3. Australia (Played 11, Won 5, Lost 5, Draw 1)
If not for the final two Tests of the year against an ailing Pakistan side, the Smith-led Australia would have had its worst year in decades after losing five in a row at one point, including a 3-0 whitewash against a weak Sri Lankan side away, and a 2-1 walloping at home by a rejuvenated Proteas side. But they dropped half their team in the final Test, winning it to not lose 3-0, and then won two exciting Tests against Pakistan, who only two months ago, was ranked No. 1 in the world after a superb 2-2 draw in England. Smith ended up only behind Kohli in the Test averages (72 to Kohli’s 76) after the same number of Tests.
4. England (Played 17, Won 6, Lost 8, Draw 3)
Phenomenal that a team loses eight Test matches in a year – their maximum ever – and still manages to be in the Top 4 of the year. Given that England started the year on a high, defeating South Africa in South Africa and blanking Sri Lanka at home 2-0, the downturn started against their bogey Asian team Pakistan, when they only managed a 2-2 draw at home. It all went pear-shaped as they entered Asia, drawing 1-1 against Bangladesh before losing 4-0 to India. England was the worst team in the second half of the year, and the best team in the first. As simple as that.
5. Sri Lanka (Played 8, Won 4, Lost 3, Draw 1)
2015 was a disastrous year for a Lankan side trying to deal with Kumara Sangakkara’s retirement mid-way through. They started 2016 equally badly, losing to England away in all formats, including 2-0 in the Test series. Then they rose like a phoenix from the ashes against a fancied Australian side at home, blanking them 3-0, before winning a one-off Test against Zimbabwe, and ending the year losing to a strong South African side in what could be a long tour for them.
Their highlight: 3-0 against Australia, led by the youngsters and Rangana Herath.
6. New Zealand (Played 11, Won 4, Lost 6, Draw 1)
Two series wins hide the fact that the Kiwis, yet to recover after the retirement of Brendon McCullum, lost series against Australia at home and to South Africa and India away in a year where Kane Williamson failed to impress as captain and batsman. They ended on a relative high, defeating No. 2 Pakistan at home and starting their slide – but they will have hoped to perform better than a 3-0 walloping to India, a 2-0 loss to Australia at home and a 1-0 in South Africa. They should be better, after having a stellar 2015.

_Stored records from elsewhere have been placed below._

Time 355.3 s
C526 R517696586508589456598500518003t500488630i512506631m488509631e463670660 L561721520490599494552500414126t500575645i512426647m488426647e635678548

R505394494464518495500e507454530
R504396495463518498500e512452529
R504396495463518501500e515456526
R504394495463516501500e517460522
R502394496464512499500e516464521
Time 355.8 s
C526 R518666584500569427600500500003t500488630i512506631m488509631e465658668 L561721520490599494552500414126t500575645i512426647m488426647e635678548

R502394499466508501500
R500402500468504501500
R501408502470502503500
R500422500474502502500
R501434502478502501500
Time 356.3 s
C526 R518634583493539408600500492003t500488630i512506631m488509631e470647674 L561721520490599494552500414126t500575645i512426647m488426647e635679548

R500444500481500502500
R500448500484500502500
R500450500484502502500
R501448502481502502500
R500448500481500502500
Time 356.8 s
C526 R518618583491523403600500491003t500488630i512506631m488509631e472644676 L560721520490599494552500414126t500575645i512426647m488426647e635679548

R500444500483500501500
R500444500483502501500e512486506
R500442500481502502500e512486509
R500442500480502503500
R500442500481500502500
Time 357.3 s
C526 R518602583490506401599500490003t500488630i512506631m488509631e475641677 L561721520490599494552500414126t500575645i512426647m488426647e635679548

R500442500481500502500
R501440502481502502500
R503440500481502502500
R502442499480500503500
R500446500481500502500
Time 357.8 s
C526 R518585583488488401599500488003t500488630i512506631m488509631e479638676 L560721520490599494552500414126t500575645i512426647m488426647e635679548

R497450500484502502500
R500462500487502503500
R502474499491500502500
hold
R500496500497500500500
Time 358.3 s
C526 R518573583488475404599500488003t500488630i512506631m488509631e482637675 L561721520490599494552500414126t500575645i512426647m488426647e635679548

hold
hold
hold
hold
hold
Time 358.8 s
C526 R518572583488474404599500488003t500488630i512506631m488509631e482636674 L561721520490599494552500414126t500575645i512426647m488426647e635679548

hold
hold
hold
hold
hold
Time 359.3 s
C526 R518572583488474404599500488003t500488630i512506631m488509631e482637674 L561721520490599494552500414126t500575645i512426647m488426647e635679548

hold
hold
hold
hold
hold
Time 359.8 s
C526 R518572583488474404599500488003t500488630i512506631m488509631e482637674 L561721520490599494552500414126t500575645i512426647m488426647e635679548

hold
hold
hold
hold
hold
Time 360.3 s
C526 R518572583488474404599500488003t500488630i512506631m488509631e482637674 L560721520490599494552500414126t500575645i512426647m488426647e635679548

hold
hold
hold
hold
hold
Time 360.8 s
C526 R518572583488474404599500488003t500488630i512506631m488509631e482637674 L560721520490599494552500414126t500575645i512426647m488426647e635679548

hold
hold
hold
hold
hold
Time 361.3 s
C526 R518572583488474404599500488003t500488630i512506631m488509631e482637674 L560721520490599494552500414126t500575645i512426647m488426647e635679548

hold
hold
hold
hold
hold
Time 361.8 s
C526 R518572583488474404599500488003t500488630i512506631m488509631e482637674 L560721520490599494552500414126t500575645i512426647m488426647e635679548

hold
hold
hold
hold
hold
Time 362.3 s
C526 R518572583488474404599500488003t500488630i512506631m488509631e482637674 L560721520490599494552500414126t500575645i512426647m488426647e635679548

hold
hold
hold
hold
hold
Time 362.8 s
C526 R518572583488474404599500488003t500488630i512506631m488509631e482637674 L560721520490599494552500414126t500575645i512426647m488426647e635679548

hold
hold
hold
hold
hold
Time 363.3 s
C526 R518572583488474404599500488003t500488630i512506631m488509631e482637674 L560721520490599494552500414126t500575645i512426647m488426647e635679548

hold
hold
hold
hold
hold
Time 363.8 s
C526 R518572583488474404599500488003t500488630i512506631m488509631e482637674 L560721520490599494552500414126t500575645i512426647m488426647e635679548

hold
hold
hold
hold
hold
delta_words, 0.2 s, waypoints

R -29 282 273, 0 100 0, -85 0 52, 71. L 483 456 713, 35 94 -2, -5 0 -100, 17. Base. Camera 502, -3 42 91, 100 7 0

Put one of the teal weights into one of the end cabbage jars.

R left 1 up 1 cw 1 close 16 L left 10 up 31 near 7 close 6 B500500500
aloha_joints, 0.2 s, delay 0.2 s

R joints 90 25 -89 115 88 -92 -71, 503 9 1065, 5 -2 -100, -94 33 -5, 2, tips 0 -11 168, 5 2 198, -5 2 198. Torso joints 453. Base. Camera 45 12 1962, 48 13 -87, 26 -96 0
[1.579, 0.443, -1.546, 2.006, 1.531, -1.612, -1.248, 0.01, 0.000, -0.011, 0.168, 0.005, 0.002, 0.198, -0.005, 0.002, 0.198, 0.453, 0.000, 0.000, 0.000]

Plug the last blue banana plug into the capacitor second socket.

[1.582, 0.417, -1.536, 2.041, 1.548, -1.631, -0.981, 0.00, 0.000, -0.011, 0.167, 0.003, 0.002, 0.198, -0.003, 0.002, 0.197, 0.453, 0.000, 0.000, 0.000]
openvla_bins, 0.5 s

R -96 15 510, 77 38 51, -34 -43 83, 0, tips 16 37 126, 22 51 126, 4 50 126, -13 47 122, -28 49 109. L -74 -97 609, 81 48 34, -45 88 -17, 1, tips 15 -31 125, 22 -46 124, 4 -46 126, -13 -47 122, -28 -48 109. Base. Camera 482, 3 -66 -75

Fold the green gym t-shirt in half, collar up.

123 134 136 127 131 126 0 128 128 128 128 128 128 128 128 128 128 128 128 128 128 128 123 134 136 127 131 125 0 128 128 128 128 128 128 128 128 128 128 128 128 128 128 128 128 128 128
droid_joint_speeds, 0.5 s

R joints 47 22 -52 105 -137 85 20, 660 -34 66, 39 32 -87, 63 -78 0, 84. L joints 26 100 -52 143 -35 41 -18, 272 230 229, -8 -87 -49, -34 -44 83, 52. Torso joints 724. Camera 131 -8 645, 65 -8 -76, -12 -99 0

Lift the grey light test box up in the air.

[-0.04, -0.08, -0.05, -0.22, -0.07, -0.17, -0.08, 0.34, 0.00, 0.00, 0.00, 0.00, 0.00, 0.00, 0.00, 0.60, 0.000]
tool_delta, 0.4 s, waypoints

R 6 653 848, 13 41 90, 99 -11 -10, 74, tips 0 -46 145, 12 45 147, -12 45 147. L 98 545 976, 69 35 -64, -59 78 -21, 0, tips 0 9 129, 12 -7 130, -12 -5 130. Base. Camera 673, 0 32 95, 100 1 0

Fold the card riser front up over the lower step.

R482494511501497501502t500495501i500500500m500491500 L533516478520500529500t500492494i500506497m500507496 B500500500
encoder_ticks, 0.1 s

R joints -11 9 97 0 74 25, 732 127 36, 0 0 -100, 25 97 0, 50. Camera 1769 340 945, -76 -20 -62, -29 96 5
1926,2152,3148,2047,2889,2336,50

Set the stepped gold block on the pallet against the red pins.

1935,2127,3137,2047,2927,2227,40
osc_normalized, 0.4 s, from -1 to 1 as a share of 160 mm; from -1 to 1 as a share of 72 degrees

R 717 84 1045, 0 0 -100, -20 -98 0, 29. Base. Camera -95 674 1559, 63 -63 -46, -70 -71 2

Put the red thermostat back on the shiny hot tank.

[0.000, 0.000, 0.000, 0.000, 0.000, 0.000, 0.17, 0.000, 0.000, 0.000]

7. Pakistan (Played 11, Won 4, Lost 7)
Only Pakistan can go through a year without drawing a single Test, losing the maximum Tests they have ever lost in a season, still managing to snatch the No. 1 position temporarily, and then losing five in a row to round up the year. A 2-2 draw in England was brave and inspirational, which handed them the No. 1 position, before they managed to lose the final Test to West Indies in UAE (in a 2-1 series win), going on to lose in New Zealand and then in Australia – the latest coming this week in the Boxing Day Test, despite playing only three days of Test cricket. Expect a Misbah-ul-Haq retirement anytime now, given that he has scored only 20 runs in his last two Test matches.